Ein weiteres Moment für Biden ist, leider, die wieder anschwellende Coronadynamik mit höchsten Fallzahlen, ansteigenden Hospitalisierungsraten und Todeszahlen, und zwar aus zwei Gründen: Erstens ist in den Umfragen das Management der Coronakrise nicht nur eines der wichtigsten Themen für die Amerikaner, insbesondere für die traditionell republikanisch wählenden Senioren, sondern auch eines der Themen, bei denen Donald Trump schlecht abschneidet. Zweitens haben einfach schon viel mehr Menschen für Joe Biden gewählt, und für Trump wäre es verheerend, wenn nur ein paar Hunderttausend seiner potentiellen Wähler wegen der Coronaentwicklung einfach zu Hause blieben.

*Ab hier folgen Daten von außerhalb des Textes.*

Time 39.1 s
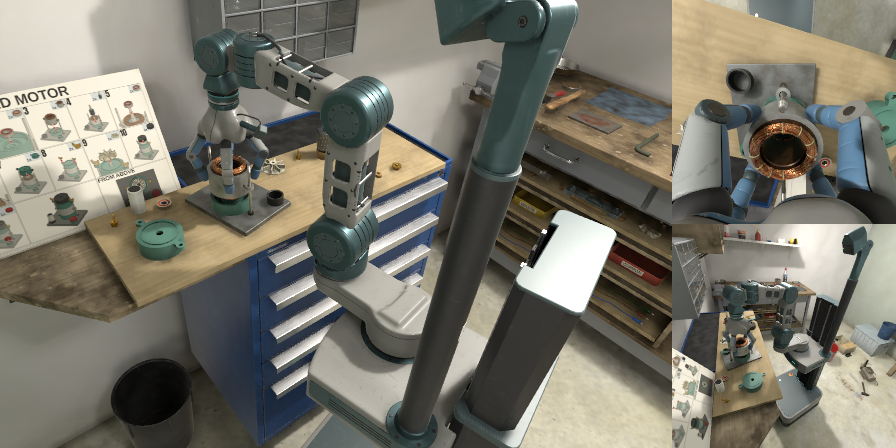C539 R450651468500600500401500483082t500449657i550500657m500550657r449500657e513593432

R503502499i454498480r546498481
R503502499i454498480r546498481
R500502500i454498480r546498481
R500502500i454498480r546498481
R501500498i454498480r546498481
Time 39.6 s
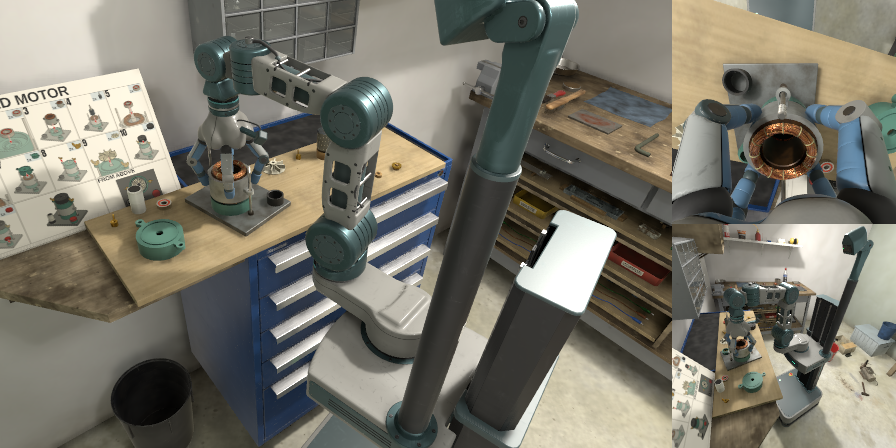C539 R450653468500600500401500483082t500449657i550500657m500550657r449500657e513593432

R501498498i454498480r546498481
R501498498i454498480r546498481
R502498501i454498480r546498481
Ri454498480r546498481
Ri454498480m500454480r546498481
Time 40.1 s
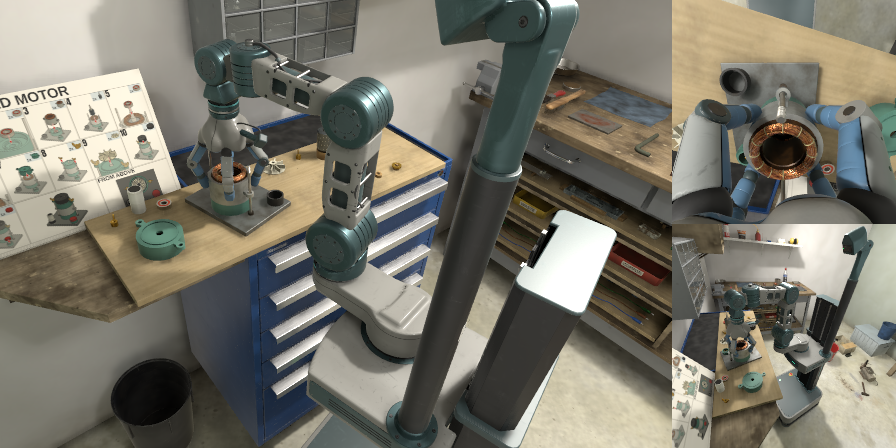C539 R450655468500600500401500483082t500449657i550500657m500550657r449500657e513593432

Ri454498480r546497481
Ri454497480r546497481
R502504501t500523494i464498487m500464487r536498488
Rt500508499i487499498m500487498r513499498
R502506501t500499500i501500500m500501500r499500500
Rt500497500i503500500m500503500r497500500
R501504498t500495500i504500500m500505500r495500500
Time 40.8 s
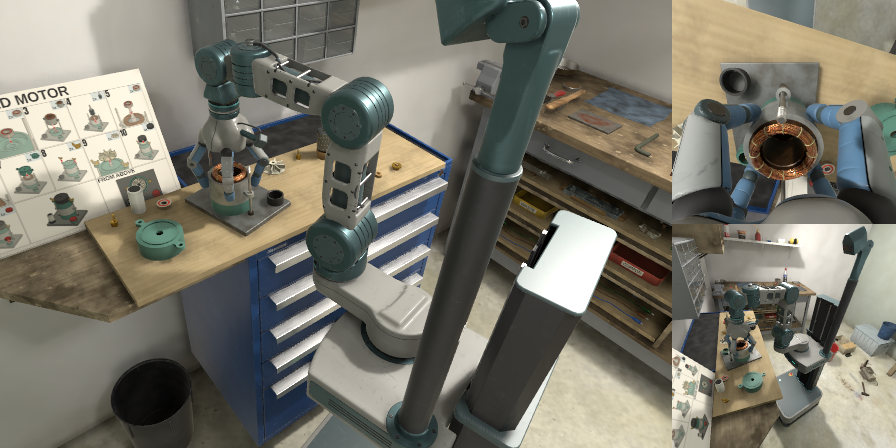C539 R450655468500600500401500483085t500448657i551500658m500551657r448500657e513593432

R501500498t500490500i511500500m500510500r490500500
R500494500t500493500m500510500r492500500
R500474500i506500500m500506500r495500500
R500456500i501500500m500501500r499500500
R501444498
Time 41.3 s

Allerdings ist auch klar, dass der Präsident nicht aufgrund des landesweiten Ergebnisses gewählt wird, sondern durch die Stimmenmehrheit im sogenannten Electoral College, in dem jeder Bundesstaat der USA in etwa nach seiner Bevölkerungsgröße gewichtet Stimmen zugeteilt bekommt. Es ist also völlig gleichgültig, wie hoch Joe Biden in New York oder Kalifornien gewinnt, sein Stimmenanteil im Electoral College wird dadurch nicht größer. Das hat den Effekt, dass nur wenige Bundesstaaten letztlich wahlentscheidend sein werden: Wisconsin, Michigan (der Staat, in dem ich wohne) und Pennsylvania im Mittleren Westen; sowie Florida, North Carolina und Arizona im Süden. Außenseiterchancen für überraschende Wahlergebnisse dürften auch noch Georgia, Iowa und Ohio bieten, sowie, allerdings noch mal etwas unwahrscheinlicher: Texas. Wenn Joe Biden Wisconsin, Michigan und Pennsylvania zurückgewinnt – und das sagen die Umfragen im Moment – dann ist die Wahl zu seinen Gunsten gelaufen, und er kann es sich lesiten, alle anderen genannten Staaten zu verlieren. Pennsylvania dürfte dabei am wackligsten sein, allerdings auch der Staat, bei dem wegen der schlechten Wahlinfrastruktur das Ergebnis erst lange nach dem Wahlabend feststehen könnte.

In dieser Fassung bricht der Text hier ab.